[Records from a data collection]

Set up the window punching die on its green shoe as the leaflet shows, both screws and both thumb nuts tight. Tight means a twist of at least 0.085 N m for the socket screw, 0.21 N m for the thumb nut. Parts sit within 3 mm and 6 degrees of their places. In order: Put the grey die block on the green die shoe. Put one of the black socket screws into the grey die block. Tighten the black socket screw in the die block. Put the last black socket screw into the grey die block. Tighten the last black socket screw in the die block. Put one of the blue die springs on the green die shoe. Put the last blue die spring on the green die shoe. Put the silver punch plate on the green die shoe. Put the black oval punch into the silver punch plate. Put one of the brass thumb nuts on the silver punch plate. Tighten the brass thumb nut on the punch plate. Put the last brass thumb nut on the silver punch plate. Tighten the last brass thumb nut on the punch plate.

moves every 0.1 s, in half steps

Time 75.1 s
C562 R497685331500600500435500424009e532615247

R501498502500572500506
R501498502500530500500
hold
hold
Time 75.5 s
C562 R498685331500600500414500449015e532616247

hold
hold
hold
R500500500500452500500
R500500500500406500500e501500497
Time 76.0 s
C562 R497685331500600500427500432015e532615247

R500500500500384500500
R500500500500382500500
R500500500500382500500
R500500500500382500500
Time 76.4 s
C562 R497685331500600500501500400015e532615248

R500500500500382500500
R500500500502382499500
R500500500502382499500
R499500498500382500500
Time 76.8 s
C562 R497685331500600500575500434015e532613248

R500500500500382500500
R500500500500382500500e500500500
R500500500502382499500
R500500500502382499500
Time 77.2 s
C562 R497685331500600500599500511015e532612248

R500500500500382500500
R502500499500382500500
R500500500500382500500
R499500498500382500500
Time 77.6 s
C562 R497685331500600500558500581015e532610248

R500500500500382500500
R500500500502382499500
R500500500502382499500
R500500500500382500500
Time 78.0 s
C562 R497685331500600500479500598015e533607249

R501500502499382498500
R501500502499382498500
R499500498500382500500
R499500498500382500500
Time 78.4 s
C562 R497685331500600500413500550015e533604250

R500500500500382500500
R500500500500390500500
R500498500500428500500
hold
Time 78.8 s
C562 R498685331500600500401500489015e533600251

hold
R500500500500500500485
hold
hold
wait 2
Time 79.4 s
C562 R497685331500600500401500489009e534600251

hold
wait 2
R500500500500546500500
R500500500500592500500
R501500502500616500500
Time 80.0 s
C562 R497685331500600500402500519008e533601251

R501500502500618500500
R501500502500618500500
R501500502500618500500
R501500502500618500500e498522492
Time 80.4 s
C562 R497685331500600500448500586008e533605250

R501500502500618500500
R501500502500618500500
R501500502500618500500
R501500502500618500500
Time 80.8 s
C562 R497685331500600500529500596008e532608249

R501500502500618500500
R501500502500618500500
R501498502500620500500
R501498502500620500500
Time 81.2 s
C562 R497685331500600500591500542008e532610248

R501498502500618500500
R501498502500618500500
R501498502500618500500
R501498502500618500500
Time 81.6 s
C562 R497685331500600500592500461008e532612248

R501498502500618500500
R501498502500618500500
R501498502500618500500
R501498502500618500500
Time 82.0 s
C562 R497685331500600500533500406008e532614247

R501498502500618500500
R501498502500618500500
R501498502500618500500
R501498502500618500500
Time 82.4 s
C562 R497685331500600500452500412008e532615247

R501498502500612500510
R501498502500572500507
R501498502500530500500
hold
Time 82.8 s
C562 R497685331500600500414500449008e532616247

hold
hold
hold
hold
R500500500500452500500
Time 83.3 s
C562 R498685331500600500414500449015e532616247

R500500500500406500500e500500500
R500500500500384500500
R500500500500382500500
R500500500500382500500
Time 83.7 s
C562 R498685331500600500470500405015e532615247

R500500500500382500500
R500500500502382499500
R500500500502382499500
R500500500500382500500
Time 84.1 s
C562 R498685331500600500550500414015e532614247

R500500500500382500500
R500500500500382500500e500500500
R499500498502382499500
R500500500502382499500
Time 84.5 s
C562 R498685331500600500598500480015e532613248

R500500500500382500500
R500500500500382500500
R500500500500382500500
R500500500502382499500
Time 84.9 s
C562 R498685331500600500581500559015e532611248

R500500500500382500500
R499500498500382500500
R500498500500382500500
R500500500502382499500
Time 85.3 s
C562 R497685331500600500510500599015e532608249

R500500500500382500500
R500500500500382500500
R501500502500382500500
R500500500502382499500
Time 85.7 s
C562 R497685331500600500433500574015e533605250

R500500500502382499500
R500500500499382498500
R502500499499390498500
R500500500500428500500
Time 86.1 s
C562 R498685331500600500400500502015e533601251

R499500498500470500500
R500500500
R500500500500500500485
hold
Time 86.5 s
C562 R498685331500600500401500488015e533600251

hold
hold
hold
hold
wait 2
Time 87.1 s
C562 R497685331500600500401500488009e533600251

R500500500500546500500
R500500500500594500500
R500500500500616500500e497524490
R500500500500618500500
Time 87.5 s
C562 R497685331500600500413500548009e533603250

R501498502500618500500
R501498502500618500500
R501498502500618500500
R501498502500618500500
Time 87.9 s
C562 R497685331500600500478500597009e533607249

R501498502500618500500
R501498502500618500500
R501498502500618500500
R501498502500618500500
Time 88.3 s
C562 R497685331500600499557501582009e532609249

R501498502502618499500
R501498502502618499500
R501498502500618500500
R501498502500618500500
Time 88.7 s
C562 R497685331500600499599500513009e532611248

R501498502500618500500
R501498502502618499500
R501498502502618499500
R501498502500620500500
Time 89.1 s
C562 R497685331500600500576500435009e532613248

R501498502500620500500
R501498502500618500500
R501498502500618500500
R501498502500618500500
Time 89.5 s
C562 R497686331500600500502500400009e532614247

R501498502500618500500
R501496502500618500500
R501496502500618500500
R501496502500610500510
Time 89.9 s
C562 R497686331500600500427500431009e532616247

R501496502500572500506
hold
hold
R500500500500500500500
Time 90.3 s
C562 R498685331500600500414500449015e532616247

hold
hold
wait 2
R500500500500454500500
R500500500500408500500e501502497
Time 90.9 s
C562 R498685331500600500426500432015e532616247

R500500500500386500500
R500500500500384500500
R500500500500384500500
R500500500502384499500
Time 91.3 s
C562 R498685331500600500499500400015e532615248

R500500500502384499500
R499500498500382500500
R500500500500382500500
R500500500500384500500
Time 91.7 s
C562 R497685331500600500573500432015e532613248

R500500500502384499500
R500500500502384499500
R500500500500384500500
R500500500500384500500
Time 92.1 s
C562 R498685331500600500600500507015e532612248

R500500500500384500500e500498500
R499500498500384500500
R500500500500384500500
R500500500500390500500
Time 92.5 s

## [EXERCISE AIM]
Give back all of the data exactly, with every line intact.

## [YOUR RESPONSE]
Set up the window punching die on its green shoe as the leaflet shows, both screws and both thumb nuts tight. Tight means a twist of at least 0.085 N m for the socket screw, 0.21 N m for the thumb nut. Parts sit within 3 mm and 6 degrees of their places. In order: Put the grey die block on the green die shoe. Put one of the black socket screws into the grey die block. Tighten the black socket screw in the die block. Put the last black socket screw into the grey die block. Tighten the last black socket screw in the die block. Put one of the blue die springs on the green die shoe. Put the last blue die spring on the green die shoe. Put the silver punch plate on the green die shoe. Put the black oval punch into the silver punch plate. Put one of the brass thumb nuts on the silver punch plate. Tighten the brass thumb nut on the punch plate. Put the last brass thumb nut on the silver punch plate. Tighten the last brass thumb nut on the punch plate.

moves every 0.1 s, in half steps

Time 75.1 s
C562 R497685331500600500435500424009e532615247

R501498502500572500506
R501498502500530500500
hold
hold
Time 75.5 s
C562 R498685331500600500414500449015e532616247

hold
hold
hold
R500500500500452500500
R500500500500406500500e501500497
Time 76.0 s
C562 R497685331500600500427500432015e532615247

R500500500500384500500
R500500500500382500500
R500500500500382500500
R500500500500382500500
Time 76.4 s
C562 R497685331500600500501500400015e532615248

R500500500500382500500
R500500500502382499500
R500500500502382499500
R499500498500382500500
Time 76.8 s
C562 R497685331500600500575500434015e532613248

R500500500500382500500
R500500500500382500500e500500500
R500500500502382499500
R500500500502382499500
Time 77.2 s
C562 R497685331500600500599500511015e532612248

R500500500500382500500
R502500499500382500500
R500500500500382500500
R499500498500382500500
Time 77.6 s
C562 R497685331500600500558500581015e532610248

R500500500500382500500
R500500500502382499500
R500500500502382499500
R500500500500382500500
Time 78.0 s
C562 R497685331500600500479500598015e533607249

R501500502499382498500
R501500502499382498500
R499500498500382500500
R499500498500382500500
Time 78.4 s
C562 R497685331500600500413500550015e533604250

R500500500500382500500
R500500500500390500500
R500498500500428500500
hold
Time 78.8 s
C562 R498685331500600500401500489015e533600251

hold
R500500500500500500485
hold
hold
wait 2
Time 79.4 s
C562 R497685331500600500401500489009e534600251

hold
wait 2
R500500500500546500500
R500500500500592500500
R501500502500616500500
Time 80.0 s
C562 R497685331500600500402500519008e533601251

R501500502500618500500
R501500502500618500500
R501500502500618500500
R501500502500618500500e498522492
Time 80.4 s
C562 R497685331500600500448500586008e533605250

R501500502500618500500
R501500502500618500500
R501500502500618500500
R501500502500618500500
Time 80.8 s
C562 R497685331500600500529500596008e532608249

R501500502500618500500
R501500502500618500500
R501498502500620500500
R501498502500620500500
Time 81.2 s
C562 R497685331500600500591500542008e532610248

R501498502500618500500
R501498502500618500500
R501498502500618500500
R501498502500618500500
Time 81.6 s
C562 R497685331500600500592500461008e532612248

R501498502500618500500
R501498502500618500500
R501498502500618500500
R501498502500618500500
Time 82.0 s
C562 R497685331500600500533500406008e532614247

R501498502500618500500
R501498502500618500500
R501498502500618500500
R501498502500618500500
Time 82.4 s
C562 R497685331500600500452500412008e532615247

R501498502500612500510
R501498502500572500507
R501498502500530500500
hold
Time 82.8 s
C562 R497685331500600500414500449008e532616247

hold
hold
hold
hold
R500500500500452500500
Time 83.3 s
C562 R498685331500600500414500449015e532616247

R500500500500406500500e500500500
R500500500500384500500
R500500500500382500500
R500500500500382500500
Time 83.7 s
C562 R498685331500600500470500405015e532615247

R500500500500382500500
R500500500502382499500
R500500500502382499500
R500500500500382500500
Time 84.1 s
C562 R498685331500600500550500414015e532614247

R500500500500382500500
R500500500500382500500e500500500
R499500498502382499500
R500500500502382499500
Time 84.5 s
C562 R498685331500600500598500480015e532613248

R500500500500382500500
R500500500500382500500
R500500500500382500500
R500500500502382499500
Time 84.9 s
C562 R498685331500600500581500559015e532611248

R500500500500382500500
R499500498500382500500
R500498500500382500500
R500500500502382499500
Time 85.3 s
C562 R497685331500600500510500599015e532608249

R500500500500382500500
R500500500500382500500
R501500502500382500500
R500500500502382499500
Time 85.7 s
C562 R497685331500600500433500574015e533605250

R500500500502382499500
R500500500499382498500
R502500499499390498500
R500500500500428500500
Time 86.1 s
C562 R498685331500600500400500502015e533601251

R499500498500470500500
R500500500
R500500500500500500485
hold
Time 86.5 s
C562 R498685331500600500401500488015e533600251

hold
hold
hold
hold
wait 2
Time 87.1 s
C562 R497685331500600500401500488009e533600251

R500500500500546500500
R500500500500594500500
R500500500500616500500e497524490
R500500500500618500500
Time 87.5 s
C562 R497685331500600500413500548009e533603250

R501498502500618500500
R501498502500618500500
R501498502500618500500
R501498502500618500500
Time 87.9 s
C562 R497685331500600500478500597009e533607249

R501498502500618500500
R501498502500618500500
R501498502500618500500
R501498502500618500500
Time 88.3 s
C562 R497685331500600499557501582009e532609249

R501498502502618499500
R501498502502618499500
R501498502500618500500
R501498502500618500500
Time 88.7 s
C562 R497685331500600499599500513009e532611248

R501498502500618500500
R501498502502618499500
R501498502502618499500
R501498502500620500500
Time 89.1 s
C562 R497685331500600500576500435009e532613248

R501498502500620500500
R501498502500618500500
R501498502500618500500
R501498502500618500500
Time 89.5 s
C562 R497686331500600500502500400009e532614247

R501498502500618500500
R501496502500618500500
R501496502500618500500
R501496502500610500510
Time 89.9 s
C562 R497686331500600500427500431009e532616247

R501496502500572500506
hold
hold
R500500500500500500500
Time 90.3 s
C562 R498685331500600500414500449015e532616247

hold
hold
wait 2
R500500500500454500500
R500500500500408500500e501502497
Time 90.9 s
C562 R498685331500600500426500432015e532616247

R500500500500386500500
R500500500500384500500
R500500500500384500500
R500500500502384499500
Time 91.3 s
C562 R498685331500600500499500400015e532615248

R500500500502384499500
R499500498500382500500
R500500500500382500500
R500500500500384500500
Time 91.7 s
C562 R497685331500600500573500432015e532613248

R500500500502384499500
R500500500502384499500
R500500500500384500500
R500500500500384500500
Time 92.1 s
C562 R498685331500600500600500507015e532612248

R500500500500384500500e500498500
R499500498500384500500
R500500500500384500500
R500500500500390500500
Time 92.5 s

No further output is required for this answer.